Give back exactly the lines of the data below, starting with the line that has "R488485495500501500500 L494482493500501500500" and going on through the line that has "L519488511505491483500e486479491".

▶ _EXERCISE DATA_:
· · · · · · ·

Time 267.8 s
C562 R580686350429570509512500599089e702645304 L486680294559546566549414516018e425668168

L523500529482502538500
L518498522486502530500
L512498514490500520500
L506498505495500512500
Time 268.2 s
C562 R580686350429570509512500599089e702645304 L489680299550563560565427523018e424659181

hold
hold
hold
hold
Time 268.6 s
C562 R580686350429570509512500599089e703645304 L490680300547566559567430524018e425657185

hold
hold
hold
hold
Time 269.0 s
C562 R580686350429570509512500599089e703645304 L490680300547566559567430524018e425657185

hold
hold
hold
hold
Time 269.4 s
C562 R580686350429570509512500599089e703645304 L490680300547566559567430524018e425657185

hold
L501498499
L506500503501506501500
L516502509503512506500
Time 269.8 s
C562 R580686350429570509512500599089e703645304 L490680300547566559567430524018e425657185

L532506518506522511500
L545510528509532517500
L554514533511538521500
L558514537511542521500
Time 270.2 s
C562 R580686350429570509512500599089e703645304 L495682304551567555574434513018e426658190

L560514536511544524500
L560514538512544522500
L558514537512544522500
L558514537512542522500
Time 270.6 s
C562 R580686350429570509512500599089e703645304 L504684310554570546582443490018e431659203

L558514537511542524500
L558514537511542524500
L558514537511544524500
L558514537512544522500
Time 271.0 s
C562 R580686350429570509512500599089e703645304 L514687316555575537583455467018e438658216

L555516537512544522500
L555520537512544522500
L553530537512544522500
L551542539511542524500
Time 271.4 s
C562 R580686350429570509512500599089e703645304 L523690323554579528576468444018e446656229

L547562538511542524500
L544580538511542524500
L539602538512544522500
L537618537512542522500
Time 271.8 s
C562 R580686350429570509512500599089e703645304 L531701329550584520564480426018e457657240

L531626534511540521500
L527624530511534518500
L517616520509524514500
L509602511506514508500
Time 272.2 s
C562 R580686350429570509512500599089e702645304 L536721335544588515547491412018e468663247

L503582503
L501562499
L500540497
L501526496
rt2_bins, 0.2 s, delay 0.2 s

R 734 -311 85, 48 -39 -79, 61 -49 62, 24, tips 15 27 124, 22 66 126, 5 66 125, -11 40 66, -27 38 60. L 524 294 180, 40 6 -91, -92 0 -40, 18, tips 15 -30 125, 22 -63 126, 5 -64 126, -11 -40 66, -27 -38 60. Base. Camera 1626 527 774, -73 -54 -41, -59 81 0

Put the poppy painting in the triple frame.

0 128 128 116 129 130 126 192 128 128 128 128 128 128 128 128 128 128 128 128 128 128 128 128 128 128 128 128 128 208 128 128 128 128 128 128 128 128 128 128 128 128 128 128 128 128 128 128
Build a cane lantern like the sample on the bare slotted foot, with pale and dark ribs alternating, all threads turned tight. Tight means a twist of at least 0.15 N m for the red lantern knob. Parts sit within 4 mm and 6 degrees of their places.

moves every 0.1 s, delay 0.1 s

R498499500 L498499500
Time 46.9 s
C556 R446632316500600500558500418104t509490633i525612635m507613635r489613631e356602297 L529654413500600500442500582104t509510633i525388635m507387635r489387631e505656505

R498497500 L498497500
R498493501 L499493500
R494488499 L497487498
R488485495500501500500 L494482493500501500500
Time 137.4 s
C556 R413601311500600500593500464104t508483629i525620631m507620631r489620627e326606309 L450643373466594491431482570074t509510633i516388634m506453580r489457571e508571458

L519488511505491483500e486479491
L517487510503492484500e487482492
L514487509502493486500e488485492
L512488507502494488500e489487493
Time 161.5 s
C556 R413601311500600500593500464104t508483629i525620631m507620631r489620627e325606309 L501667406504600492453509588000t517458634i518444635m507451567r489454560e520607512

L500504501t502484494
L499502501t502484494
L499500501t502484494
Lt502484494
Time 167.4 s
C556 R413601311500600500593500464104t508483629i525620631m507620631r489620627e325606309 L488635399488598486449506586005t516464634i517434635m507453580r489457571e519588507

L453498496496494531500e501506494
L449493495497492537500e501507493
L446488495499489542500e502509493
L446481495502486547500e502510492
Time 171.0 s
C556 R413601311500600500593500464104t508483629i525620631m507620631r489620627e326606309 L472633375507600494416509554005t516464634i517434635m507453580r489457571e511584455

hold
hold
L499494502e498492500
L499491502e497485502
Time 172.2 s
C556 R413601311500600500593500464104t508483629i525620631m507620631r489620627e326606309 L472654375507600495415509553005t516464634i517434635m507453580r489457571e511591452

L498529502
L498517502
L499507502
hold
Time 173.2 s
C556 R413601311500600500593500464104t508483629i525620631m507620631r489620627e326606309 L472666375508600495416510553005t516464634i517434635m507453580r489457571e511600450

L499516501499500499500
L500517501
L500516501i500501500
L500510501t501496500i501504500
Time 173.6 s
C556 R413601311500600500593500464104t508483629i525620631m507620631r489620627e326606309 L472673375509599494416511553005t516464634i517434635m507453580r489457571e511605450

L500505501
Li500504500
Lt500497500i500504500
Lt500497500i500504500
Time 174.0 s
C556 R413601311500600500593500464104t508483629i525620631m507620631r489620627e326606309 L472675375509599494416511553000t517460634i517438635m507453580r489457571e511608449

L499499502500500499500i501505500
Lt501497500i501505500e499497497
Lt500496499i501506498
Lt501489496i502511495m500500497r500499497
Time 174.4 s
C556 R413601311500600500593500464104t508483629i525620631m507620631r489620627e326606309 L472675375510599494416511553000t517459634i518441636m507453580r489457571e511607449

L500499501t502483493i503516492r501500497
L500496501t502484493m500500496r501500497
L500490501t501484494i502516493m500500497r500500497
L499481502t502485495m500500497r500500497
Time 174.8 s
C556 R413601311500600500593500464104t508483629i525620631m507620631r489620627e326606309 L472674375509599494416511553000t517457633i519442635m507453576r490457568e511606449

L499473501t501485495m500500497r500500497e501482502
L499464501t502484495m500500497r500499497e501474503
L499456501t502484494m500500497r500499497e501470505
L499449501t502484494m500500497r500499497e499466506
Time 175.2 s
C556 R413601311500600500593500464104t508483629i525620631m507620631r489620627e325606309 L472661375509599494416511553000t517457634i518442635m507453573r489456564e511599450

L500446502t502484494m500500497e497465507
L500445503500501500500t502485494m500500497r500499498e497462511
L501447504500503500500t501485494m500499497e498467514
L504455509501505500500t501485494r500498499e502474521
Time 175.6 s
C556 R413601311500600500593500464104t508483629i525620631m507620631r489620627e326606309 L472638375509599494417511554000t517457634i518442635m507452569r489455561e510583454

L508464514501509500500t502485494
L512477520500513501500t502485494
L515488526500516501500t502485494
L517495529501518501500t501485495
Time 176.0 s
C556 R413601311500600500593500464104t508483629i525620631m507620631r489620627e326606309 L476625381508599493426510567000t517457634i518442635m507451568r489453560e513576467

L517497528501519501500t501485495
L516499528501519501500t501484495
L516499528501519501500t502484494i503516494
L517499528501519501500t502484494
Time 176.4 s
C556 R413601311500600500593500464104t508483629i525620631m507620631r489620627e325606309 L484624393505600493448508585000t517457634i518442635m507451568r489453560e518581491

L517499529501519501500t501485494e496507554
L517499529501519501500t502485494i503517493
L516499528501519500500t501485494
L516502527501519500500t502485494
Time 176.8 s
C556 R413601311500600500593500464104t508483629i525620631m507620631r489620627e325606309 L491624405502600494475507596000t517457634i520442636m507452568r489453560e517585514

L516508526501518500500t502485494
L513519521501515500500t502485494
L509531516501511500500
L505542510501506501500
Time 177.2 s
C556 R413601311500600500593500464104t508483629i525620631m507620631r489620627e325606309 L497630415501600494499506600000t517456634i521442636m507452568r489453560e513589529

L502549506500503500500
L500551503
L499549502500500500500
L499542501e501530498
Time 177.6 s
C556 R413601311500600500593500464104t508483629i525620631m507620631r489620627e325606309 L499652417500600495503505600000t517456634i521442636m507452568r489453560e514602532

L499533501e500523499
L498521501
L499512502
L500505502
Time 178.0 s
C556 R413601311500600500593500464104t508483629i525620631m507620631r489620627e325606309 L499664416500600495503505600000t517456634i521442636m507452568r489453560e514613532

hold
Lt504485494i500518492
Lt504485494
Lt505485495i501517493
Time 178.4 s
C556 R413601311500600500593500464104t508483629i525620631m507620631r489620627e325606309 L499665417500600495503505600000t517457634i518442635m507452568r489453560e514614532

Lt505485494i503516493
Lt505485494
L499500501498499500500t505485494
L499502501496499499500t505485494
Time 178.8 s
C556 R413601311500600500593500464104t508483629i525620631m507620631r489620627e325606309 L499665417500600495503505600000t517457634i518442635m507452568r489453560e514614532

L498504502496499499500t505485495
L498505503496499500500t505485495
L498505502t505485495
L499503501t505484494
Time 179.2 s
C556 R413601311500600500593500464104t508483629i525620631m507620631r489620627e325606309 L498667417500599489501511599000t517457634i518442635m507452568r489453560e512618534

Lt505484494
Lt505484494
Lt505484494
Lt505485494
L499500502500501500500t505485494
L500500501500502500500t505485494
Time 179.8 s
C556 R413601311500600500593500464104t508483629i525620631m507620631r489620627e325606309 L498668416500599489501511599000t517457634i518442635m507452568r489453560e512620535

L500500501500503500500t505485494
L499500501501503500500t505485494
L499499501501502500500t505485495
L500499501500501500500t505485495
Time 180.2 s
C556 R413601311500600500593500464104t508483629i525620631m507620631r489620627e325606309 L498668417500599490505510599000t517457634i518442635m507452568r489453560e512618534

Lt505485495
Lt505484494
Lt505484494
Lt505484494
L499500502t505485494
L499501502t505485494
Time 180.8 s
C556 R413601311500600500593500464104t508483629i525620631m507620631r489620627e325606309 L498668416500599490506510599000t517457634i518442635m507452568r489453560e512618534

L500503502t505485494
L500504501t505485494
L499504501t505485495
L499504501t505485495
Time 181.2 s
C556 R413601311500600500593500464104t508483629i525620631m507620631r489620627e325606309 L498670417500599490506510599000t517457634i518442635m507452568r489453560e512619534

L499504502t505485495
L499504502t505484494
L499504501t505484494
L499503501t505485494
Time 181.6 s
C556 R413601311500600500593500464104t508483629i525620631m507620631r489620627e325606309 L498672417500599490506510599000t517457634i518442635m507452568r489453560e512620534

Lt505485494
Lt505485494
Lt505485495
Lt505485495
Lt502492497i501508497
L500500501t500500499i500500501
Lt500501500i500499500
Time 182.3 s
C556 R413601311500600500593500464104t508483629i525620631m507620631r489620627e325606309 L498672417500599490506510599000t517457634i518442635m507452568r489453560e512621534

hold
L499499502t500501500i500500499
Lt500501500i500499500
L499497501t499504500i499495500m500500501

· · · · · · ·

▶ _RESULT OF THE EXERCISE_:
R488485495500501500500 L494482493500501500500
Time 137.4 s
C556 R413601311500600500593500464104t508483629i525620631m507620631r489620627e326606309 L450643373466594491431482570074t509510633i516388634m506453580r489457571e508571458

L519488511505491483500e486479491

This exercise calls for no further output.